ANGER is mounting over the use of a mixed sex ward at Hereford County Hospital.

The practice, revealed in The Hereford Times on May 30, has been described as an affront to human dignity and 'shameful'.

Herefordshire Community Health Council will discuss the 'men and women in the same ward' row at a meeting next Tuesday, July 1.

The watchdog council complained to Hereford Hospitals Trust after 22 male and female patients were moved from the Age Care unit at General Hospital and put together in Monnow Ward, a hutted ward at the County.

The response from the trust, not disclosed, will be discussed at Tuesday's meeting.

But since the complaint was reported The Hereford Times has received many letters and phone calls from groups and individuals describing their 'shock and horror' .

Tupsley Townswomen's Guild and a member of the Age Concern Advisory Panel are among those to lodge objections.

Dignity

More have come from individuals reluctant to be identified publicly for the sake of their relatives who could still be in hospital.
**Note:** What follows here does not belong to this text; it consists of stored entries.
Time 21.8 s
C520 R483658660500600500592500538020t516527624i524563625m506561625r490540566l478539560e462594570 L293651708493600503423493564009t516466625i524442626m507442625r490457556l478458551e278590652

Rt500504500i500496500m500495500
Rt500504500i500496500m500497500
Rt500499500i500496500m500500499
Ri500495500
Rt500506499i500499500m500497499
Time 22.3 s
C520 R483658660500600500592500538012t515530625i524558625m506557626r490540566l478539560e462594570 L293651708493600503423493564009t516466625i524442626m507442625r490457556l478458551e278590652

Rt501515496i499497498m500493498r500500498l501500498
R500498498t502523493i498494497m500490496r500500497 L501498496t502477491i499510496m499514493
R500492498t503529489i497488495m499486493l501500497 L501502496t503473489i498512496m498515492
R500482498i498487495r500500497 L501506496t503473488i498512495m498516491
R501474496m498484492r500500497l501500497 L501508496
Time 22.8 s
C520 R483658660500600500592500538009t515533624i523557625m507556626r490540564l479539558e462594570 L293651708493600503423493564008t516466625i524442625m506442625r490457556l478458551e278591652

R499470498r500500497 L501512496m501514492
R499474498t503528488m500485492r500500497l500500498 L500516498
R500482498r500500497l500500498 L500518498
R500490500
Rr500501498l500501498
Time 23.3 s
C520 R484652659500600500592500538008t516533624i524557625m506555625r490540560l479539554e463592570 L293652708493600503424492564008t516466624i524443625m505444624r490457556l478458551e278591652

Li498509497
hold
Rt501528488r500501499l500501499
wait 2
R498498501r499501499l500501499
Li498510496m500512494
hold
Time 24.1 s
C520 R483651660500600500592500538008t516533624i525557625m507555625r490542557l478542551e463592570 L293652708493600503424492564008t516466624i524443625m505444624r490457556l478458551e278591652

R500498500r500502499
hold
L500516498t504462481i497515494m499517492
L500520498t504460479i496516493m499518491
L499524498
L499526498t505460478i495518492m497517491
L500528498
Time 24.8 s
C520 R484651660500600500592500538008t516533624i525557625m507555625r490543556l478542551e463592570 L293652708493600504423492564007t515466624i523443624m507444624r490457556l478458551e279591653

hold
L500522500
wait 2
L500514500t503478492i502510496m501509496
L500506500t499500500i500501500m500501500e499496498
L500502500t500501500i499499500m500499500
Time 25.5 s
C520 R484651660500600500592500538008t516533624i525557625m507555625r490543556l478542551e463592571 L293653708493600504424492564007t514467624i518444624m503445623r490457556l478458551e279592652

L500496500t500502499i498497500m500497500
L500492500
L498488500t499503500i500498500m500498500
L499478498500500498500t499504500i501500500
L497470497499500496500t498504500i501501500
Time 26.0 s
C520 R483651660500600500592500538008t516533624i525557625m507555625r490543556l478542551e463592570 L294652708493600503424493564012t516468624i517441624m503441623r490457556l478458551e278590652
One writer, concerned about her father, said mixed wards were not simply an affront to people's dignity but led to despair for patients, family and healthcare workers.

The reality of being hospitalised in mixed sex wards should be made clear, she said.

And she gives details of the experiences of her father when he was a stroke patient in the General Hospital.

She wrote: "With no time for a nurse to take him to the toilet, and known to be constipated, my embarrassed father was sat behind the bed curtains on a commode, his feet dangling inches above the floor, and in my presence told loud and clear to 'tuck those bits and pieces in'.

"On another occasion a confused woman sitting opposite began to undress herself. She was told 'put your boobs away, there's men in here'. A man undressed and naked, stood to use a washing bowl to relieve himself. From the other end of the ward he was shouted at by staff to sit down."

The writer said on either side of her father were similarly 'poorly and distressed people', both women.

Distress

She spoke to the consultant responsible for her father who said that if the people of Herefordshire 'don't demand a better level of service they won't get it'.

Another caller complained of the distress of an elderly female patient in a bed opposite a male patient who spent much of his time using a bottle, exposing himself in the process.

"She has been so upset, how can she get better under such circumstances?'' she asked.

Many have accused Hereford Hospitals Trust of breaking its promise not to continue with mixed wards at the new hospital.

The trust responded by saying that this would not happen in the new hospital but they could not give this guarantee for the hutted wards. When the furbished Monnow Ward took in mixed patients last month it was described as a 'temporary measure.'

No one from the trust was available to comment on the present situation this week.